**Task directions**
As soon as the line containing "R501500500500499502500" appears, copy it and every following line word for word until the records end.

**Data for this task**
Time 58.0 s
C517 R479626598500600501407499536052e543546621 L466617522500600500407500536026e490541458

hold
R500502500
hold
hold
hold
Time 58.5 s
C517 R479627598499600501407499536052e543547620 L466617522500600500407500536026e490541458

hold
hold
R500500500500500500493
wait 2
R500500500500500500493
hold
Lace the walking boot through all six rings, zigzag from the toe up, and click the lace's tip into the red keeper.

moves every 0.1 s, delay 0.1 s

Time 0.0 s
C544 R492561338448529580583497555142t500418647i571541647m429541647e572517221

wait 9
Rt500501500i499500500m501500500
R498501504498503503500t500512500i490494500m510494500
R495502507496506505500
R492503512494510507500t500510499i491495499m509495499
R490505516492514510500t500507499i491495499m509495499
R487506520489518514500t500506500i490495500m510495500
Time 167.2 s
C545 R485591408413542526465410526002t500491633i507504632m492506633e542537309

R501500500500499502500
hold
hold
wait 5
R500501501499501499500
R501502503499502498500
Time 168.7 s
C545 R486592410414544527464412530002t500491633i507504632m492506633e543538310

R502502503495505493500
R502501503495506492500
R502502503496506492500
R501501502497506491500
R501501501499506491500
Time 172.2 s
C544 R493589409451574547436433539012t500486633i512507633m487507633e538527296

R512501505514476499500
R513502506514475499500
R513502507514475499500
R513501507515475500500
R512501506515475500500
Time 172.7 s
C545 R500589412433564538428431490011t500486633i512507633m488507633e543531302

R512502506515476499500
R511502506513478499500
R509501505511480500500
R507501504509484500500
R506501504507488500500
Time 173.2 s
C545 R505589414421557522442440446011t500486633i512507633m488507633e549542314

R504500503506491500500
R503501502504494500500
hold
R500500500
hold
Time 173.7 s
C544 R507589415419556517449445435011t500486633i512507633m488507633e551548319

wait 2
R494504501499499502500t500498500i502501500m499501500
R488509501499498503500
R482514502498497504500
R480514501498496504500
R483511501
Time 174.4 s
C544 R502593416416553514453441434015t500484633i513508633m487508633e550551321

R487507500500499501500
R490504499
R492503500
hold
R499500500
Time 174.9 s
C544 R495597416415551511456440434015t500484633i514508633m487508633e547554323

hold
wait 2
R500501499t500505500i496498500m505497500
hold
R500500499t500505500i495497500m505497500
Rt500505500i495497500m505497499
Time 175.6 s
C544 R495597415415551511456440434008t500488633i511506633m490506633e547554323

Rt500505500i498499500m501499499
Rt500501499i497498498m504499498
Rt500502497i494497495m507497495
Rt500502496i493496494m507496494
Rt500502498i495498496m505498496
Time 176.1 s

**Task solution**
R501500500500499502500
hold
hold
wait 5
R500501501499501499500
R501502503499502498500
Time 168.7 s
C545 R486592410414544527464412530002t500491633i507504632m492506633e543538310

R502502503495505493500
R502501503495506492500
R502502503496506492500
R501501502497506491500
R501501501499506491500
Time 172.2 s
C544 R493589409451574547436433539012t500486633i512507633m487507633e538527296

R512501505514476499500
R513502506514475499500
R513502507514475499500
R513501507515475500500
R512501506515475500500
Time 172.7 s
C545 R500589412433564538428431490011t500486633i512507633m488507633e543531302

R512502506515476499500
R511502506513478499500
R509501505511480500500
R507501504509484500500
R506501504507488500500
Time 173.2 s
C545 R505589414421557522442440446011t500486633i512507633m488507633e549542314

R504500503506491500500
R503501502504494500500
hold
R500500500
hold
Time 173.7 s
C544 R507589415419556517449445435011t500486633i512507633m488507633e551548319

wait 2
R494504501499499502500t500498500i502501500m499501500
R488509501499498503500
R482514502498497504500
R480514501498496504500
R483511501
Time 174.4 s
C544 R502593416416553514453441434015t500484633i513508633m487508633e550551321

R487507500500499501500
R490504499
R492503500
hold
R499500500
Time 174.9 s
C544 R495597416415551511456440434015t500484633i514508633m487508633e547554323

hold
wait 2
R500501499t500505500i496498500m505497500
hold
R500500499t500505500i495497500m505497500
Rt500505500i495497500m505497499
Time 175.6 s
C544 R495597415415551511456440434008t500488633i511506633m490506633e547554323

Rt500505500i498499500m501499499
Rt500501499i497498498m504499498
Rt500502497i494497495m507497495
Rt500502496i493496494m507496494
Rt500502498i495498496m505498496
Time 176.1 s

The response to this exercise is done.